LAPSUS was run about one hundred times for both stable and changed climate, each time with different parameter settings that were drawn randomly to reflect the uncertainty in the model. (This repeated running with random parameters is called the Monte Carlo method.) Averages and standard deviations for the one hundred model outputs were calculated and a statistical test (the T-test) was used to see if the set of one hundred outputs under stable climate differed from the set of one hundred outputs under changed climate.

Climate effects are statistically significant

Results showed that this difference exists. For the study area as a whole, and for seven smaller zones within it, predictions of landscape change under stable climate are statistically different from predictions of landscape change under changed climate. The probability that there was no difference in the landscape as a whole under stable and changed climate at the year 3000, was about 0.01 % . For most of the subzones, this probability was even several orders of magnitude lower (for instance one millionth of a percent--effectively zero).

Our figure shows the predicted average altitude change for the study site between the year 2000 and the year 3000. Erosion is more widespread under changed climate (left) than under stable climate (right), although erosion on the steeper slopes decreases. Redeposition in the flat, low areas also increases under changed climate, although not in all positions.

For this study site, LEM LAPSUS is apparently well able to make statistically different predictions for stable and changed climate at the year 3000. However, we obviously also have an keen interest in changes in the nearer future, let's say up until the year 2100. With landscapes under stable and changed climate diverging into the future, it is to be expected that it is more difficult for LEMs to make statistically different predictions at the shorter term.

A repeat study with LAPSUS indicated that this increased difficulty exists, but only to a small degree. For instance, at the year 2100, the probability that there is no difference between landscape change under stable and changed climate is still less than 0.1% for the study area as a whole and the seven subzones. The pattern of predicted change remains the same: also at the year 2100, erosion is more active under changed climate.

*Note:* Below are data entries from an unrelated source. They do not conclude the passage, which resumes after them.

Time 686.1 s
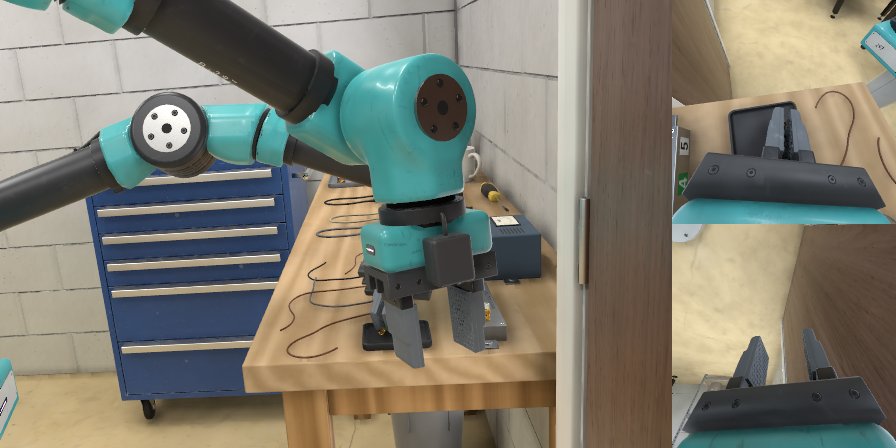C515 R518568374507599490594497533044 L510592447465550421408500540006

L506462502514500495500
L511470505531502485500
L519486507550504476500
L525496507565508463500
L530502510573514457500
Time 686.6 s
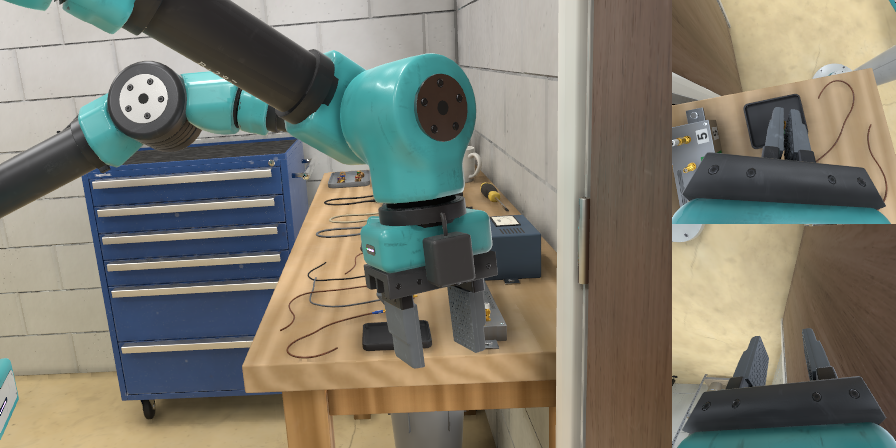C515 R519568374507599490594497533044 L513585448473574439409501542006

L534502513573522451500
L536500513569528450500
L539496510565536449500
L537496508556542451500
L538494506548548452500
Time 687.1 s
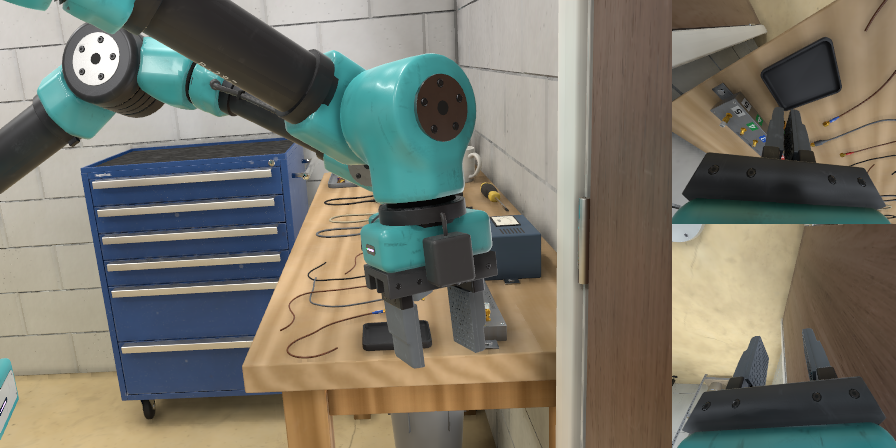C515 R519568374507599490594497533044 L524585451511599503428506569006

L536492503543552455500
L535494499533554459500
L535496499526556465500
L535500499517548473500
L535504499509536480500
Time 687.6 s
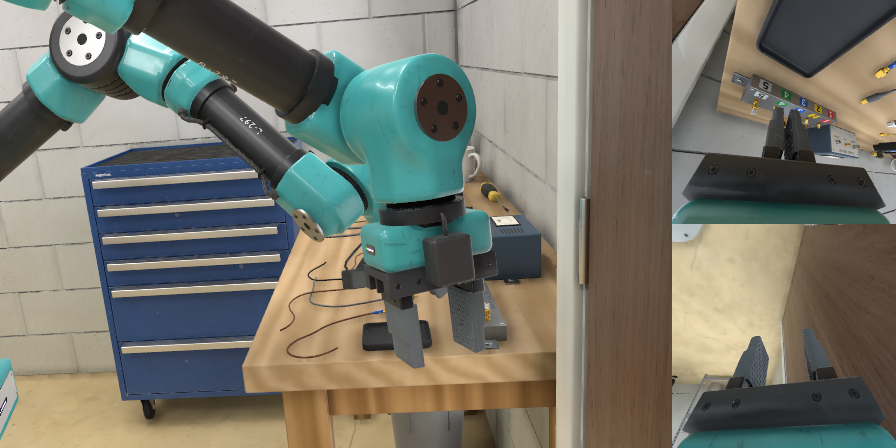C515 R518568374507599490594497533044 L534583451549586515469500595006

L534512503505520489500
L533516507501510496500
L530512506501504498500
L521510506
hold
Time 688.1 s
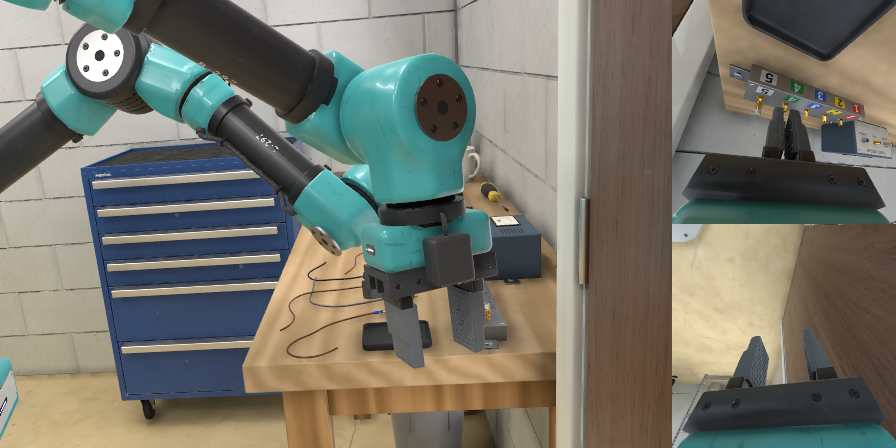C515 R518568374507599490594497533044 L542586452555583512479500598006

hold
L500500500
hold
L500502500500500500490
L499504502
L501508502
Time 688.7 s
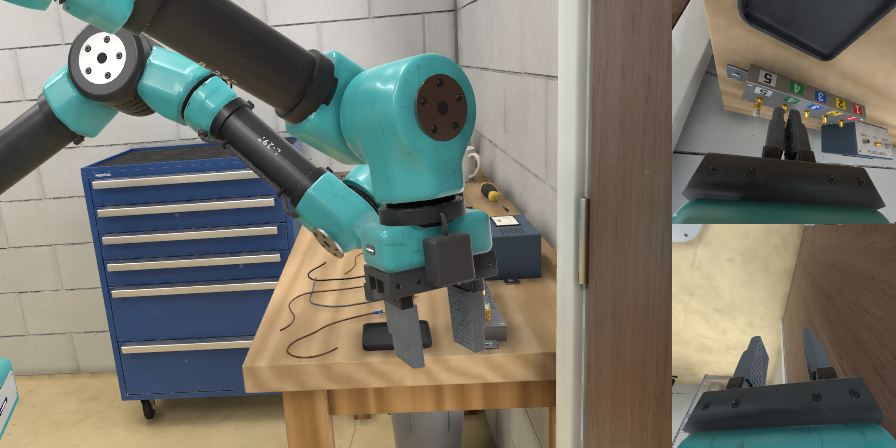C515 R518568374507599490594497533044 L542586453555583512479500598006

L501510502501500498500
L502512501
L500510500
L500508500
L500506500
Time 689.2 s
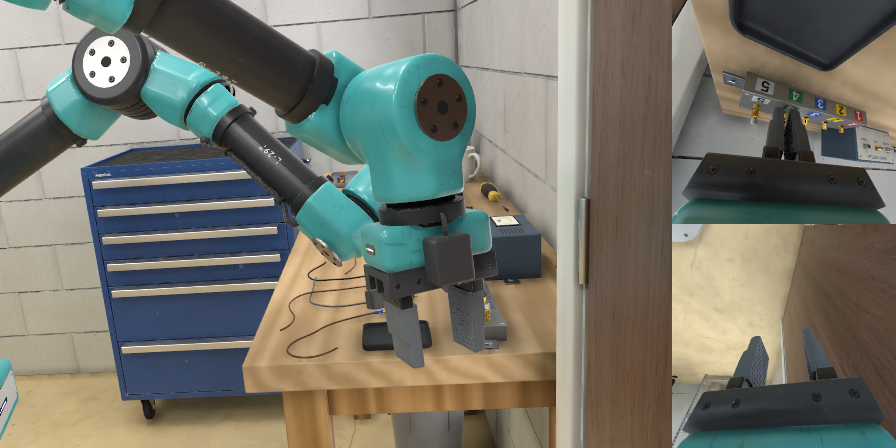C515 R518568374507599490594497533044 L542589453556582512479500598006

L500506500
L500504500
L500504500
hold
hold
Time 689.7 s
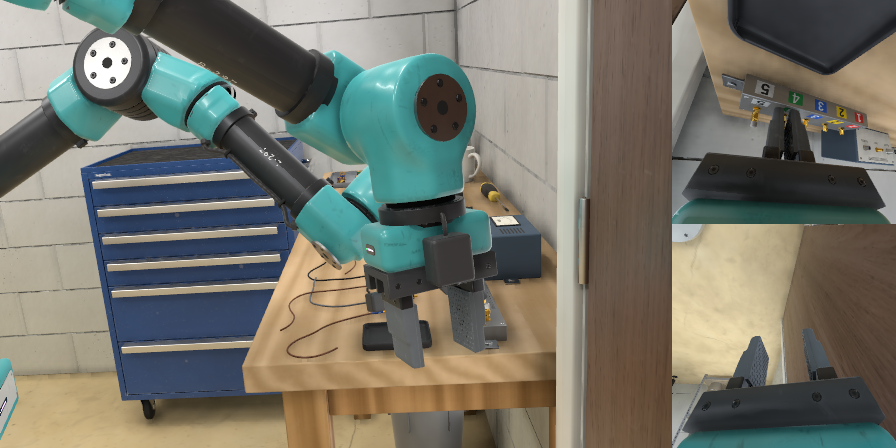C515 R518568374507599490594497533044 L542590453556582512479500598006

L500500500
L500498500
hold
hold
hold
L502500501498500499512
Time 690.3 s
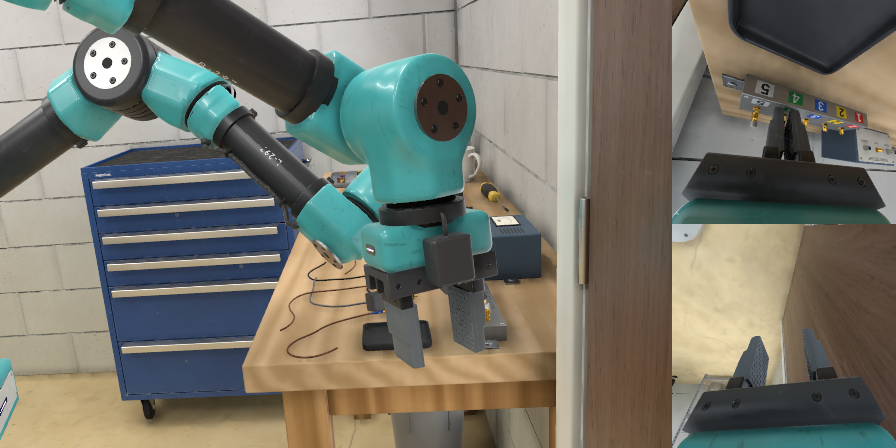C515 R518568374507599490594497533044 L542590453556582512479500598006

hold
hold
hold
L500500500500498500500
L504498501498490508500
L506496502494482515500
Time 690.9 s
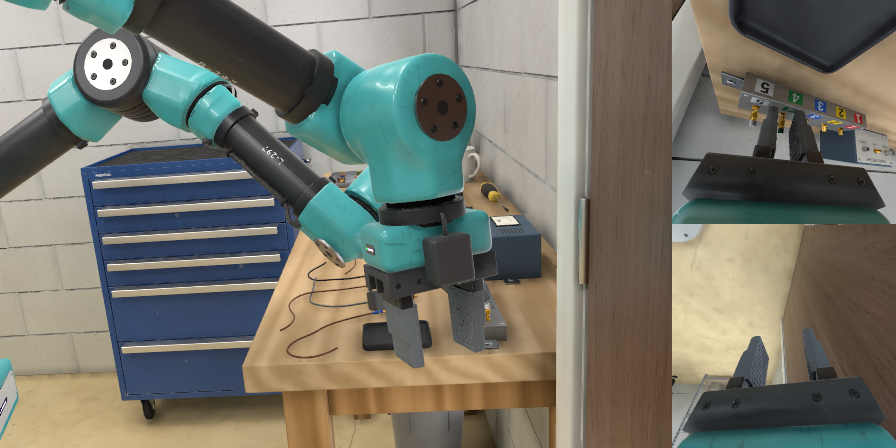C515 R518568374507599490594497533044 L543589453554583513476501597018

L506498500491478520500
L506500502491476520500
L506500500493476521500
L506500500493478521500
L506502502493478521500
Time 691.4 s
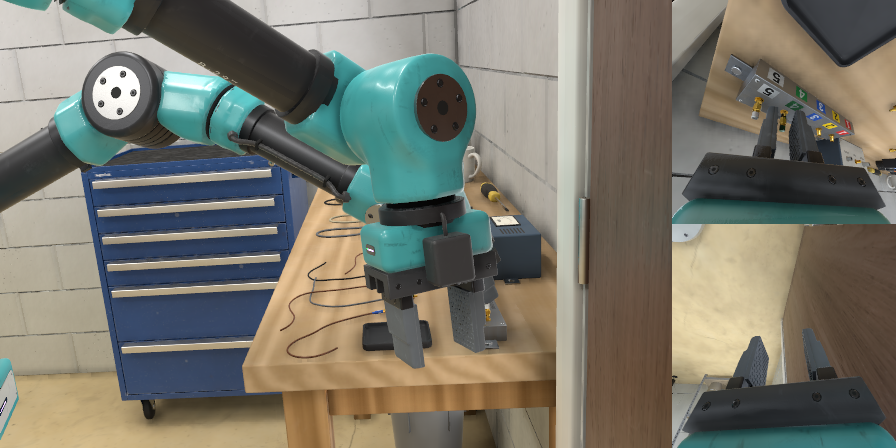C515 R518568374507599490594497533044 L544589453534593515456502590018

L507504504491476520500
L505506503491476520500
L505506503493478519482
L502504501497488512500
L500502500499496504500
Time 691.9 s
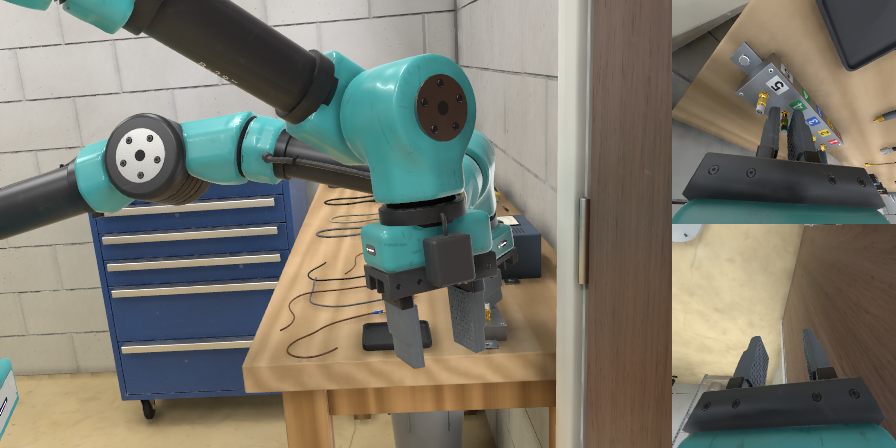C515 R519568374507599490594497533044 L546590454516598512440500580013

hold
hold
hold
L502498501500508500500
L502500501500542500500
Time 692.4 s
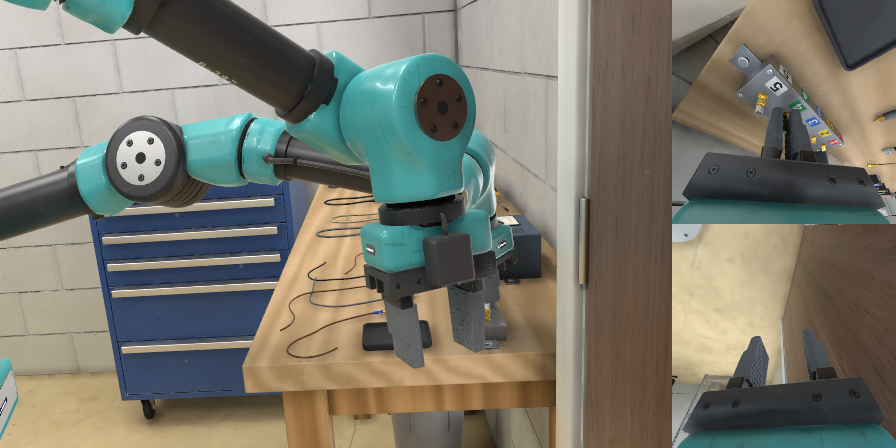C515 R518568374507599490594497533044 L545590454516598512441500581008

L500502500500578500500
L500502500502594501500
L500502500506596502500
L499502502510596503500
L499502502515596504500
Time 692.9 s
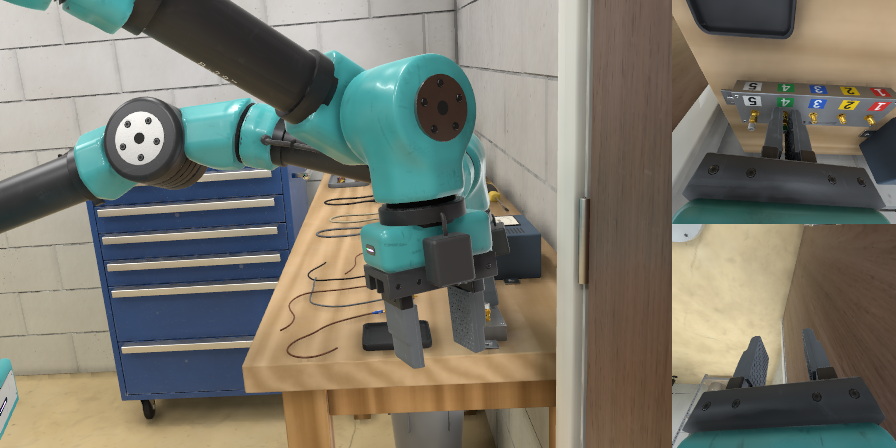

This study shows that even though our predictions of future landscape change are made with uncertain models, we can use simple statistical methods to assess how sure we are of different landscape activity under predicted changed climate. A major requirement for such studies is the availability of data on landscape change (erosion, deposition, weathering rates) from the past. When such data are available, our models can be calibrated in the past to predict for the future. For the study site in South Africa, which is currently struggling with strong erosion, the message is not positive: stronger erosion is likely under predicted future climate change.

Associated References

  • Brasington, J. and Richards, K., 2007. Reduced-complexity, physically-based geomorphological modelling for catchment and river management. Geomorphology, 90(3-4): 171-177.
  • Coulthard, T.J., 2001. Landscape evolution models: a software review. Hydrological Processes, 15(1): 165-173.
  • Schoorl, J.M., Sonneveld, M.P.W. and Veldkamp, A., 2000. Three-dimensional landscape process modelling: The effect of DEM resolution. Earth Surface Processes and Landforms, 25(9): 1025-1034.
  • Temme, A.J.A.M. and Veldkamp, A., 2009. Multi-process Late Quaternary landscape evolution modelling reveals lags in climate response over small spatial scales. Earth Surface Processes and Landforms, 34(4): 573-589.
  • Van de Wiel, M.J., Coulthard, T.J., Macklin, M.G. and Lewin, J., 2007. Embedding reach-scale fluvial dynamics within the CAESAR cellular automaton landscape evolution model. Geomorphology, 90(3-4): 283-301.